With all of the divisiveness and horror in the world coming at us from all directions these days, it is good to know that one of the unexpected side effects of having cancer is to be reminded that most people are good at heart.

That is why it is so difficult for me to understand those who wring their hands and offer thoughts and prayers for the tragedies that seem to be coming at us daily at warp speed. Rather than offering empty platitudes and rhetoric which signify nothing, I wonder what will it take for us to press our legislators to enact policies and legislation that will demonstrate that they are as good as their constituents?

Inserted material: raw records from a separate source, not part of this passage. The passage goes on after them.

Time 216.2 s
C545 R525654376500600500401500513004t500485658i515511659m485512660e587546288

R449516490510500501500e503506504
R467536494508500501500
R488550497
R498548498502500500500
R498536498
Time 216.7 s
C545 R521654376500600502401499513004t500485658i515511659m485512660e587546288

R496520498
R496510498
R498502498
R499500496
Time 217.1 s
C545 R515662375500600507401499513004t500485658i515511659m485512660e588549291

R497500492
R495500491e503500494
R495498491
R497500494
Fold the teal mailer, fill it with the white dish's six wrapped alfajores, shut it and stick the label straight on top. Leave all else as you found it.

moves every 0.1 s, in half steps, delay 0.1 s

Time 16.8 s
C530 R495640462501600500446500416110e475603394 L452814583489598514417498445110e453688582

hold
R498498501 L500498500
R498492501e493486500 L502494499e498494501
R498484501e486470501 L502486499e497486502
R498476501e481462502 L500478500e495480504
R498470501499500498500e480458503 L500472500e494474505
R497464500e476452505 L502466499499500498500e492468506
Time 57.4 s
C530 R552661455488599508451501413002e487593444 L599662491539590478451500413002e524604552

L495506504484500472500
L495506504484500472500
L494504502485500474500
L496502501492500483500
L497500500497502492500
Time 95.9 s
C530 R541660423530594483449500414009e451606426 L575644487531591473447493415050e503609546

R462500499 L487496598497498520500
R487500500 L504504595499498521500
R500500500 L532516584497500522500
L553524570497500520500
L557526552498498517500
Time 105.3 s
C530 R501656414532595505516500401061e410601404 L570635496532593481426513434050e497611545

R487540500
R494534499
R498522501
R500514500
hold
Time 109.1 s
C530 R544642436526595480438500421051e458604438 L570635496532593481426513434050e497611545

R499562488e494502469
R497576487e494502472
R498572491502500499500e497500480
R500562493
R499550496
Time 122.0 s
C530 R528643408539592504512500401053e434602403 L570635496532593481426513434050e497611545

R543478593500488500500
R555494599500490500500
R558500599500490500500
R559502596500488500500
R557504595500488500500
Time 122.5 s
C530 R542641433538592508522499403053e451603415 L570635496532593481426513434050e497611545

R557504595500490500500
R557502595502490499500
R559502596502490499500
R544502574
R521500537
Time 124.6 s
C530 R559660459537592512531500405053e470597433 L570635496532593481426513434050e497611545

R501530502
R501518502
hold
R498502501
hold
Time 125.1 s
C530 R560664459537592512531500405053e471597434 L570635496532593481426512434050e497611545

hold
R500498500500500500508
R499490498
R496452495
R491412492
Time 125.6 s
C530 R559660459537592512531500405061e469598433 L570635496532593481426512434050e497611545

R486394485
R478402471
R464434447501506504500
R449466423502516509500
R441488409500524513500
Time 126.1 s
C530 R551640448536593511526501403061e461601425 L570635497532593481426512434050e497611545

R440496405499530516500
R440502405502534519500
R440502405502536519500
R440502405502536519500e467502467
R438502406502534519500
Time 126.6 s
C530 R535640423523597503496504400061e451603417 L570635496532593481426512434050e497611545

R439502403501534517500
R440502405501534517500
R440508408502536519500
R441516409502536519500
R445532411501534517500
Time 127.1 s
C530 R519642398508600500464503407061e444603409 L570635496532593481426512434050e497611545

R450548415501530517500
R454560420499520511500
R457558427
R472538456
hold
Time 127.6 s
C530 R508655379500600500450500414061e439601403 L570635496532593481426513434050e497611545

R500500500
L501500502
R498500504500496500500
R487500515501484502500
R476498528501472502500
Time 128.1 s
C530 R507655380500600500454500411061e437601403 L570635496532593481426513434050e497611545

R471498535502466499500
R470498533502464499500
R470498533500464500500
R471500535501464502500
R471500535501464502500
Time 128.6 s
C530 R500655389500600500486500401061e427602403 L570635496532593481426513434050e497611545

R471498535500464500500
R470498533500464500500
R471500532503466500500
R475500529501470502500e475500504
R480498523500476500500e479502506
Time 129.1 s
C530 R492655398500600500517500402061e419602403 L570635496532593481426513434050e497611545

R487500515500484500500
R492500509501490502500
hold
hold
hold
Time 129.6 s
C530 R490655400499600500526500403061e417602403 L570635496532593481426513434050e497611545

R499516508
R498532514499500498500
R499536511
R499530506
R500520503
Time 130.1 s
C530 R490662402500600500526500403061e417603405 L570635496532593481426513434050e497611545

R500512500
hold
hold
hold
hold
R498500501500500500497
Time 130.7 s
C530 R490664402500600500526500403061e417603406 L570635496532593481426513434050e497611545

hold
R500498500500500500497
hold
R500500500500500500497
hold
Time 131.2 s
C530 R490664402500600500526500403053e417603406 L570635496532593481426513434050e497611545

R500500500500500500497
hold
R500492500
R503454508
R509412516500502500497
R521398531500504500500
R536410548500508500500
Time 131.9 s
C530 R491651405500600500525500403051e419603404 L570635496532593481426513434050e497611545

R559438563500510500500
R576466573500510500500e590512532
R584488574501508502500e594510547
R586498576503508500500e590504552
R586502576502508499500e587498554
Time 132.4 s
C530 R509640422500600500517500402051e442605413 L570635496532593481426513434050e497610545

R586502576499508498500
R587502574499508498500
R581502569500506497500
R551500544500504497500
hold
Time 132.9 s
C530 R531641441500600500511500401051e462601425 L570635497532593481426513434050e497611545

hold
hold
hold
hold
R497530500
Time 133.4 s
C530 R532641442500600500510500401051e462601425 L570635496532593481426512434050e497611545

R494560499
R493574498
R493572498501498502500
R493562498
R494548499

Do they not see the goodness and kindness of the people who are reaching out to help one another?

Do they not understand the words of Anne Frank?
             
                     Despite everything, I believe that people really are good at heart.

Disasters, diseases, and tragedies make the world a more level playing field.   Like it or not, cancer does not care whether you are rich or poor, old or young, and it creates a level playing field. My oncology team is doing it best to stave off the cancer that is in my body.  If only we could all work together to create policies to stave off the cancer that has invaded our body politic.